Riot Headline Book Riot’s 2024 Read Harder Challenge
Our Reading Lives

Why I Love Re-Reading Books

This content contains affiliate links. When you buy through these links, we may earn an affiliate commission.

Sharanya Sharma

Staff Writer

Growing up, Sharanya Sharma was frequently caught leaving home and tumbling into places like Hogwarts, Prydain, and Frell. These days, she spends most of her time running around after (adorable) children in Washington, DC, trying to teach them things like math and social studies and reading. Especially reading. All of her spare time (and change) is spent in bookstores, inhaling books and coffee. She's had a life-long love affair with middle-grade and YA lit, and hopes to write her own novel(s) in those genres some day. Blog: Inkstinedreads Twitter: @srsharms

As you’re probably aware, most days, if I’m not being forced to, you know, be a person, you’ll find me with my nose in a book (shocker). And many times, as you glance over in my direction and think oh, well, there she goes again, off into her own world — and we probably won’t be seeing her for long, long time, you might also notice that the cover of the book I’m reading is…very well-loved. The corners have been so bent, one looks like it might be torn away by the next breeze. Folding lines and cracks criss-cross across the cover. You might even see, as I flip a page, that it’s become a dignified yellow-ish brown, which indicates a certain age.

At this point, many people, bookworms and non-bookworms alike, often stop and ask, “Wait. Didn’t you read that book already?”

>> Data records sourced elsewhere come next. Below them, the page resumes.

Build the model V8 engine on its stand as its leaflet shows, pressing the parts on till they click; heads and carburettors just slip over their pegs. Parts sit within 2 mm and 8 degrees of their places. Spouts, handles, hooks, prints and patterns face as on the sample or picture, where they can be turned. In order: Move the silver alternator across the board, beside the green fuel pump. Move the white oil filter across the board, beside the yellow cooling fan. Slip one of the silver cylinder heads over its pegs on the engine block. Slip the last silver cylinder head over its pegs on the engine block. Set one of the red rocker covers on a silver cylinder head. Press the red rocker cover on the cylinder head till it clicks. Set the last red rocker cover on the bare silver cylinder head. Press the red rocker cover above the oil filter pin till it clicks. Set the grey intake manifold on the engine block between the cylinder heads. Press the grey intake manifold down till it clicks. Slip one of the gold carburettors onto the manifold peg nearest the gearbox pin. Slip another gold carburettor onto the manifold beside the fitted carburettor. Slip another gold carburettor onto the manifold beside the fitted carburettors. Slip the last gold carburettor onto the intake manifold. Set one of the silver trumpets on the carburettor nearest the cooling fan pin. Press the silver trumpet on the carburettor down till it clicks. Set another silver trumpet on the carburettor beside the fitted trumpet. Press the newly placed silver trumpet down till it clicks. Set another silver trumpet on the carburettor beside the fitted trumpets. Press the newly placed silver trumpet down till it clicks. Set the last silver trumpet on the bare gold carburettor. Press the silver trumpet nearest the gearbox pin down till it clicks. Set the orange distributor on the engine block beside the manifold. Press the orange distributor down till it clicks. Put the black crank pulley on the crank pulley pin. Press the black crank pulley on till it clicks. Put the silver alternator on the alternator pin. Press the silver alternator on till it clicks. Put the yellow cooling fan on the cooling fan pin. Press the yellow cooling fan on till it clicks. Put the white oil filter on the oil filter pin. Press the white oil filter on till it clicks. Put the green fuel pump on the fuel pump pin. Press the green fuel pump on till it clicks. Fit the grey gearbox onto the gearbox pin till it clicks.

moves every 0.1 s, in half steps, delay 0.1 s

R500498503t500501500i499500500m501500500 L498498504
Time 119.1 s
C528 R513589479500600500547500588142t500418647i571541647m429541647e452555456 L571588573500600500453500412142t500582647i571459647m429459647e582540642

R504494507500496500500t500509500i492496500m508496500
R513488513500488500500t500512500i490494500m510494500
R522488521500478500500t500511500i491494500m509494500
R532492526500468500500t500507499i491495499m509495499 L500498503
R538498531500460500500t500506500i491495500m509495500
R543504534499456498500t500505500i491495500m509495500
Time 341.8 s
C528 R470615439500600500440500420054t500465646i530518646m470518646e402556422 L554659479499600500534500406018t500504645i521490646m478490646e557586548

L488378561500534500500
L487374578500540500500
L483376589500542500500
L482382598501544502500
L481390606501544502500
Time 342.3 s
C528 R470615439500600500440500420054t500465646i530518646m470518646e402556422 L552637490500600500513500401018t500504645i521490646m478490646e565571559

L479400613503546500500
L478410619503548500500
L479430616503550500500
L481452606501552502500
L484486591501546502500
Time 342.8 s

The answer, often, is yes, of course I have. And sometimes, that’s exactly why it’s in my hands again.

It’s surprising to me, actually, how many bookish people I know don’t reread books. My mother, for example, has only ever reads each book on her shelf once — barring a few extenuating circumstances. She’s also often the one who wonders aloud why I’m reading Harry Potter for the ten billionth time — and when I try to tell her that it’s because “Hogwarts will always be there to welcome me home,” she doesn’t quite get it, sadly.

My sister, though, has a bookshelf filled with books that are loved, and loved again — by both of us. In fact, over Thanksgiving weekend, I noticed my sister’s nose buried in a worn copy of Tamora Pierce’s In the Hands of the Goddess in between watching movies, cutting vegetables, sorting through pictures, and eating. It’s a book we discovered in our years as late-middle schoolers and early teens, and, like many others from that time in our lives and beyond, it’s a series we come back to often.

What makes us reread these books again and again? First of all, from a practical standpoint, rereading books we’ve read before certainly isn’t going to help us diminish that actual tower of books we call our TBR pile. More importantly, it might delay our discovery of that next fantastic book that we’ll read until the cover is worn down to veritable shreds! Second, it’s not like the story is going to change when we pick the book up once again. The characters stay the same. They do what they do, they say what they say without any deviation. The go through their journey in exactly the same way. I can understand why that sounds boring to many of us.

But to me, an avid re-reader of beloved books, there’s a different kind of magic in returning to the worlds we love. Growing up, and even now, there has always been a sense of soothing and warmth knowing that in the pages of a book are characters that I truly love. As I revisit them again and again, over time they become as well-known to me as my own family. Every mistake, every triumph, though I see it coming, helps add to that sense of belonging. The world becomes as familiar as my own house, the complications become as real as those in my own world. Best of all, experiencing these beloved stories over and over actually ends up opening new avenues into imagination and creativity.

Not to mention, rereading books can also end up helping us re-discover ourselves. Sometimes, what I see in the pages of the book as a child is exactly the same when I read it again as a twenty-something. That indomitable sense of kinship I feel with Anne Shirley, for example, as she rides with Matthew through P.E.I for the first time. No matter how many times I read that story, I suspect that rush of understanding will never dim. Or my utter contempt for Snape, which has never changed, despite the years I’ve spent reading and rereading his story. In such cases, it feels good to know that there are parts of me that will always hold on to a sense of wonder, or a set of important principles. Other times, though, I find that what I felt within a book as a kid or a teen has become very different as I move through adulthood. When this happens, I become aware of how far I’ve come in my own life, of what different experiences have actually changed my view of the world. In this way, rereading a book becomes a powerful tool for figuring out just who I am as a person, too.

So yes, you’ll often see me with my nose stuck in between the softened pages of that worn out old book, laughing at the same jokes I’ve read a million times, crying when the character I loved dies. Because, in the end, nothing compares to that feeling of coming home…over again.